Surveillance Research Program, Division of Cancer Control and Population Sciences, National Cancer Institute, Bethesda, MD, USA.
Advanced Computing for Health Sciences, Computing and Computational Sciences Directorate, Oak Ridge National Laboratory, Oak Ridge, TN, USA.
J Natl Cancer Inst Monogr. 2024 Aug 1;2024(65):145-151. doi: 10.1093/jncimonographs/lgae018.
The National Cancer Institute and the Department of Energy strategic partnership applies advanced computing and predictive machine learning and deep learning models to automate the capture of information from unstructured clinical text for inclusion in cancer registries. Applications include extraction of key data elements from pathology reports, determination of whether a pathology or radiology report is related to cancer, extraction of relevant biomarker information, and identification of recurrence. With the growing complexity of cancer diagnosis and treatment, capturing essential information with purely manual methods is increasingly difficult. These new methods for applying advanced computational capabilities to automate data extraction represent an opportunity to close critical information gaps and create a nimble, flexible platform on which new information sources, such as genomics, can be added. This will ultimately provide a deeper understanding of the drivers of cancer and outcomes in the population and increase the timeliness of reporting. These advances will enable better understanding of how real-world patients are treated and the outcomes associated with those treatments in the context of our complex medical and social environment.
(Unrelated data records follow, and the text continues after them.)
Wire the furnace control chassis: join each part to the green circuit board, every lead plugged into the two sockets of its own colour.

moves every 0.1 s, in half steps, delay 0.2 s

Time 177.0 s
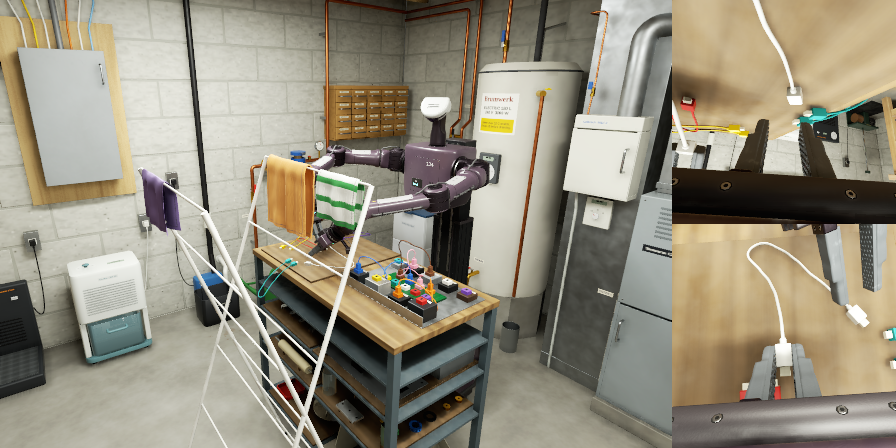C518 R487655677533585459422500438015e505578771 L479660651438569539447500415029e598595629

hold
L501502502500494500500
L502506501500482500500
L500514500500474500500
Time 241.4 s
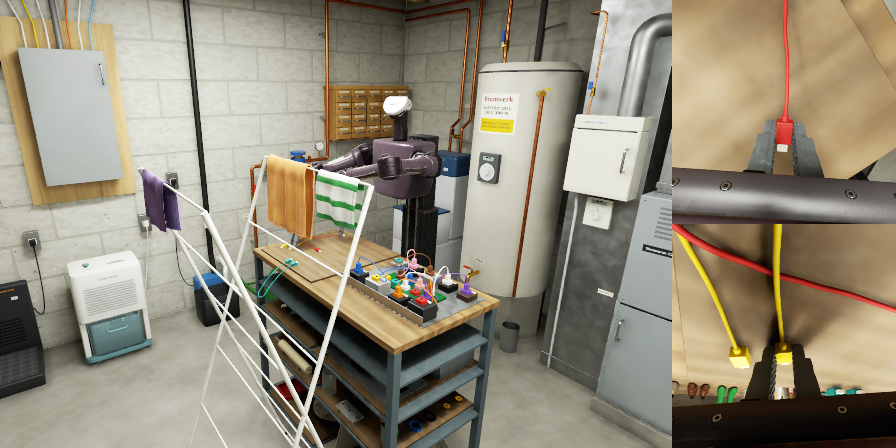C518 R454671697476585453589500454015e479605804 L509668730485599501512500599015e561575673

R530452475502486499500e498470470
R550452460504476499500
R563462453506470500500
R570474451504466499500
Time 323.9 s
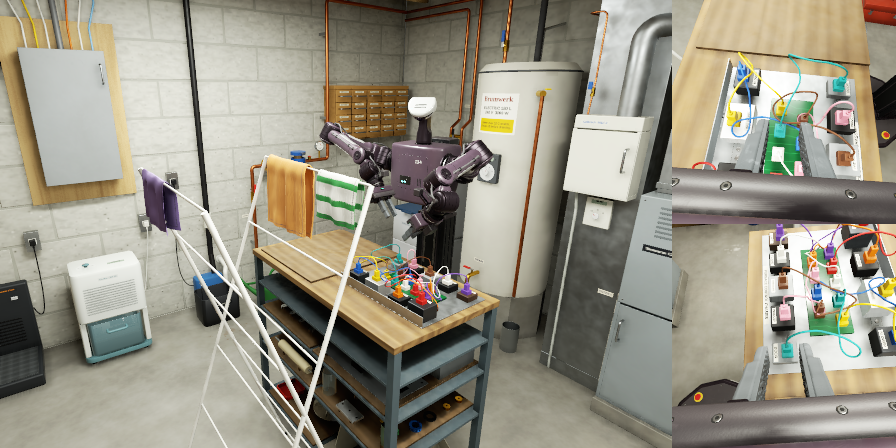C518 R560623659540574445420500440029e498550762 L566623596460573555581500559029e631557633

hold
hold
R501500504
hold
美国国立癌症研究所和能源部的战略伙伴关系将应用先进的计算和预测机器学习及深度学习模型,自动从非结构化临床文本中捕获信息,以便将其纳入癌症登记系统。应用包括从病理报告中提取关键数据元素、确定病理或放射学报告是否与癌症相关、提取相关生物标志物信息以及识别复发。随着癌症诊断和治疗的日益复杂,仅采用手动方法来捕获重要信息变得越来越困难。这些将先进计算能力应用于自动化数据提取的新方法为缩小关键信息差距并创建一个灵活的平台提供了机会,新的信息源(如基因组学)可以添加到该平台上。这最终将提供对人群中癌症驱动因素和结果的更深入了解,并提高报告的及时性。这些进展将使我们能够更好地了解现实世界中患者的治疗方法以及在我们复杂的医疗和社会环境中与这些治疗相关的结果。